As we move through life we create beliefs about ourselves and these beliefs impact our feelings. This is identified as our self-concept. A mixture of how we are and how we would like to be. When these are not congruent we are unhappy, and our behaviors will show that. We often wish we had the money to afford certain things or we wish we had the ability to run really fast and when these things aren't happening in our lives we become upset.
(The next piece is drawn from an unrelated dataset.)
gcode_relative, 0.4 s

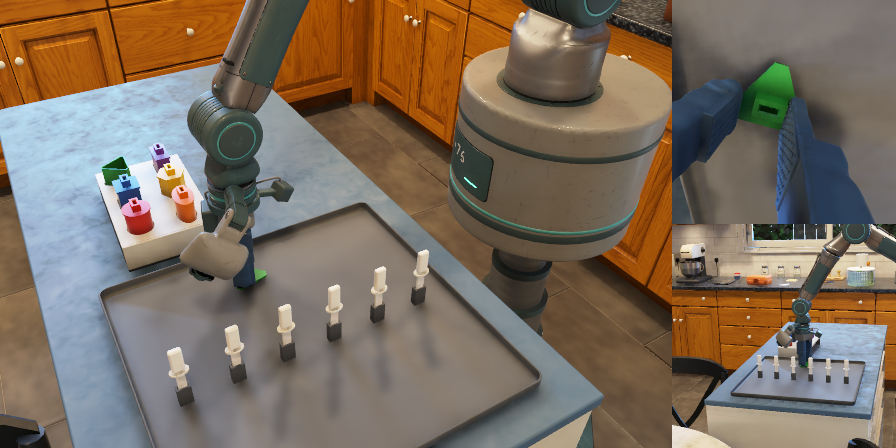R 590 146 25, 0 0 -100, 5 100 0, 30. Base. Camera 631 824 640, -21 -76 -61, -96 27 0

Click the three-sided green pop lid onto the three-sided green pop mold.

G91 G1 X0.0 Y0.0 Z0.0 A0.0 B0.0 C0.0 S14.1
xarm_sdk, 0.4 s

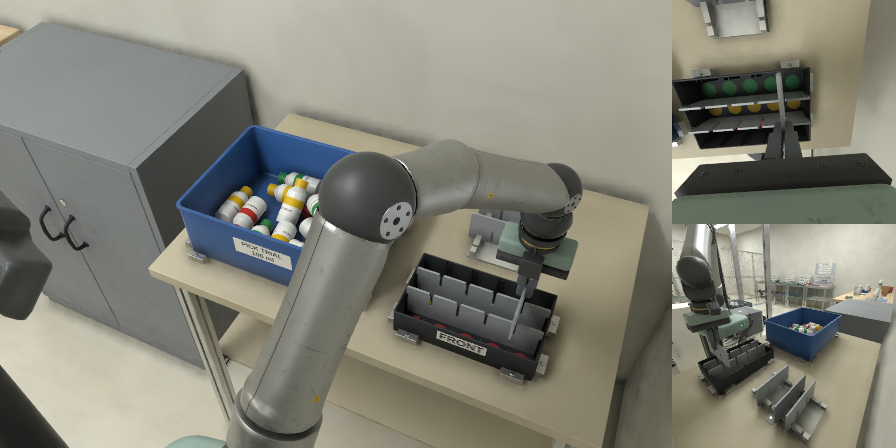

A hypothetical situation, there's a women and all she wants is to be a mother ,but she is unable to have children-- this would create a great deal of sorrow in her life.  If her husband is very supportive and empathizes with her, this can help her thoughts and feelings about herself become positive again.  This will hopefully lead her to change her belief of how things "should be" and be able to accept them as they are. I believe that is the key to self-actualization! We often blame and are mean to ourselves. It is also important for us to be able to practice unconditional positive regard with ourselves, having an attitude of total acceptance and love for ourselves.
If we do our best to believe that every human is here, doing the best that they can, we can learn to love, accept, and help one another. I think what it means to be human is to connect, feel, and love. This is how we heal and fulfill our purpose.




References:


SimplyPsychology

Schimmel, N. (2008). A humanistic approach to caring for street children: The importance of emotionally intimate and supportive relationships for the successful rehabilitation of street children. Vulnerable Children & Youth Studies3(3), 214-220. doi:10.1080/17450120802032883

Heppner, P. P., Rogers, M. E., & Lee, L. A. (1984). Carl Rogers: Reflections on his Life. Journal Of Counseling & Development63(1), 14.